Теща, которую Георгий до этого видел всего один раз на свадьбе, без конца что-то пекла, жарила, парила. Внука кормила только домашней едой, никаких банок. Перетирала, смешивала. Радовалась, когда Георгий купил блендер, пароварку, маленький, буквально на чашку, миксер.
– Ой, так это ж ничего не надо делать, – удивлялась восторженно теща. – Оно само так крутит, что в пыль перетирает. Я ж могу теперь Антоше мяско подмешивать в кашу.
– Посоветуйтесь с врачом, – говорил строго Георгий.
– Так я ж уже. У меня все расписано. Питание – завтраки, обеды, полдники, ужины. Как же ж я без доктора? – восклицала теща и показывала тетрадку, где врач расписала график кормления на каждый день недели. Наверное, этого он ждал от Ани – благодарности, заботы. Но теща не передала этих качеств своей дочери, не научила. Она будто чувствовала, чем и его, Георгия, порадовать – пекла вкуснейшие пирожки с капустой и яйцом, которые он так любил. Обычно дети любят с яблоками, а он такие – с капустой, яйцом и зеленым луком. Она же делала ему на завтрак запеканки. Не сырники, а именно запеканки. И омлет не на сковороде, а в духовке. Как в детском саду. Георгий помнил детский сад, в который ходил, когда был обычным ребенком. Не детдомовским. И в детском саду ему нравились запеканки со сгущенкой и кубик омлета – пышный, с поджаристой корочкой сверху. Не омлет, а кусок торта.
Аня понемногу начала приходить в себя. Со слов тещи, играла с Антошей, кормила его, гуляла. Но когда бы Георгий ни вернулся с работы – а он тогда старался это делать в разное время, чтобы проверить обстановку в доме, – с Антоном всегда была бабушка. Теща, как могла, оправдывала дочь.
– Она хорошая, добрая. Надо потерпеть. Ничего, все наладится, – твердила она. – А я вот курник сделала. Положить кусочек?
И Георгий, съев курник, соглашался – надо потерпеть. Наладится. Но не налаживалось.
Психолог говорила, что дети, лишенные родительской ласки, эмоционально обделены. Не знают или не позволяют себе сильные чувства. Они или защищаются от них, или убегают – просто потому, что боятся сделать больно, прежде всего себе. У них нет людей, которые их любят абсолютно, примут любыми. Они боятся предательства, лжи, обмана, поэтому стараются не сближаться с другими людьми – у них нет друзей, только приятели или коллеги.
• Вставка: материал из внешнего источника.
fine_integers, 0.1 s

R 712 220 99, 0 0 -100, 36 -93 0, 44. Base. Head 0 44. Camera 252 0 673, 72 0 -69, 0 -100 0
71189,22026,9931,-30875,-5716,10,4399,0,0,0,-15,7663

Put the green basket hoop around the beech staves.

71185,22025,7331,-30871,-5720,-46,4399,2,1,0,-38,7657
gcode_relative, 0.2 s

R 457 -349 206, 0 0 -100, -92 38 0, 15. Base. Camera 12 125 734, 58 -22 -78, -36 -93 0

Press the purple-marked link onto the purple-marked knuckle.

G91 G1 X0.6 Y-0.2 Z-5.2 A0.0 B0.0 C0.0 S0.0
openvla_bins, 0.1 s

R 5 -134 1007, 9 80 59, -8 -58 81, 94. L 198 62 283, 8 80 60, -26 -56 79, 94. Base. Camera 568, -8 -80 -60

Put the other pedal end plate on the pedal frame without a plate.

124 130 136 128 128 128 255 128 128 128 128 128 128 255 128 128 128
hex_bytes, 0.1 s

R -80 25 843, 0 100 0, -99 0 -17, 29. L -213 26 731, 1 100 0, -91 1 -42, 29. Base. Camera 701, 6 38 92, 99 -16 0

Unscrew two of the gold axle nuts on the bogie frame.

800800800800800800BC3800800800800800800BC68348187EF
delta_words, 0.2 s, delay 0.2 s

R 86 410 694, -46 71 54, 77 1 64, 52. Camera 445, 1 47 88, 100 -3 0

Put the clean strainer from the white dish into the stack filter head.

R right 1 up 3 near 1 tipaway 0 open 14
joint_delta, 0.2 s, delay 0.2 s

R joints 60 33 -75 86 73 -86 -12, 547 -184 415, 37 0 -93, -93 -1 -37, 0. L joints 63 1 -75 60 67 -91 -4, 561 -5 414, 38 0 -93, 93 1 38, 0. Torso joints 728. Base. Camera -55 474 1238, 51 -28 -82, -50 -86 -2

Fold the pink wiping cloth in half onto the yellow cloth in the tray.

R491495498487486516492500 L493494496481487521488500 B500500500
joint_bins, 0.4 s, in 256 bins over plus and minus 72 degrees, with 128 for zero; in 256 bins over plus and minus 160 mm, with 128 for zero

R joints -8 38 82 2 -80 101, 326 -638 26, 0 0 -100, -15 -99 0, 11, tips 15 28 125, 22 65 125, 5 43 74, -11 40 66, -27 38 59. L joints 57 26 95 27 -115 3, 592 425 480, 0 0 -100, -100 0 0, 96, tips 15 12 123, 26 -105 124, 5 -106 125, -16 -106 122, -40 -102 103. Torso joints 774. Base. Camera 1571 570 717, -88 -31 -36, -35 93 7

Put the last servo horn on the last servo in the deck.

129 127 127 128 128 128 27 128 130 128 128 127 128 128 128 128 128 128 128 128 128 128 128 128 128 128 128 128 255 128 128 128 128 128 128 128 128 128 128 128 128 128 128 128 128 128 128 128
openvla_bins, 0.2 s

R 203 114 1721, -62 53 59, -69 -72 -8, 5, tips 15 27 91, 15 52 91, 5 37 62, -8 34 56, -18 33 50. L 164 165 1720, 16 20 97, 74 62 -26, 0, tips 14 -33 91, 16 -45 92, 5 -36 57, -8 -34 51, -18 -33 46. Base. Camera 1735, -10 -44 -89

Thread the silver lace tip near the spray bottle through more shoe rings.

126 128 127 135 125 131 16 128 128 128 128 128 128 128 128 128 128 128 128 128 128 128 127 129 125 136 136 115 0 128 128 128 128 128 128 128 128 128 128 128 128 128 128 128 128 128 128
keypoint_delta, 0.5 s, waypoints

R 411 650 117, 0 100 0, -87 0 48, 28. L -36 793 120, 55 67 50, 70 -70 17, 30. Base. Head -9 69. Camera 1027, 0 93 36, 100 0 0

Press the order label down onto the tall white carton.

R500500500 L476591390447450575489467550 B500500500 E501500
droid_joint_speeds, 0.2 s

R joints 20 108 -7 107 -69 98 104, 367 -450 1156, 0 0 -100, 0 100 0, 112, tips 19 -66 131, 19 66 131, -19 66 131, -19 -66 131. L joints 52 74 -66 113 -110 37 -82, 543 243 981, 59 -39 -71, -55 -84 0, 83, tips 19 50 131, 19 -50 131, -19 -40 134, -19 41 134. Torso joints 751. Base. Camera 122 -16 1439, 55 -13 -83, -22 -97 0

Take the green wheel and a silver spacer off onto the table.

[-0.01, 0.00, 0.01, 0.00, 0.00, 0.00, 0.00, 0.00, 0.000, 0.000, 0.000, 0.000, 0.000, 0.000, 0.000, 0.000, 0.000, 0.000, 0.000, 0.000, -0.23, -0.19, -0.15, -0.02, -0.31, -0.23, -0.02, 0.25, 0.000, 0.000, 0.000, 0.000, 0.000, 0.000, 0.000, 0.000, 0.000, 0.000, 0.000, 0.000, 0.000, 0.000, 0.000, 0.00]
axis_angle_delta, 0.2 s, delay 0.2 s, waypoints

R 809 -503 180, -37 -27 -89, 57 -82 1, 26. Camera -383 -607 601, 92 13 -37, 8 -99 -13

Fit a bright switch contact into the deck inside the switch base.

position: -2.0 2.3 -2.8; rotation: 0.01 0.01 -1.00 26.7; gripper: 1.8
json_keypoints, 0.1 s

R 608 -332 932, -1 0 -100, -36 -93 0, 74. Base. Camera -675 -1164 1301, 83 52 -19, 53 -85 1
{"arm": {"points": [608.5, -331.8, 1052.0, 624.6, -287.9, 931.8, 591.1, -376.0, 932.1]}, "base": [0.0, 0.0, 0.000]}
В семье тоже не приняты близость и откровенность. Да, это так. Георгий не мог рассказать Ане, о чем думает, что чувствует, что его беспокоит и тревожит. Она была его женой, но не стала близким человеком. И не стремилась им стать.
Теперь он пожинал плоды своего прошлого. Когда спрашивал у Антона, как дела, тот отвечал: «Хорошо». Но они ни разу не поговорили откровенно. Георгий знал, что сыну это надо, тот нуждается в разговоре, хочет многое обсудить, но так и не дал ему ни малейшего шанса на хоть какую-то близость, откровенность. Ведь для этого он должен был рассказать сыну, что волнует лично его, чем болит его душа. Откровенность предполагает взаимообмен, в одну сторону это не работает.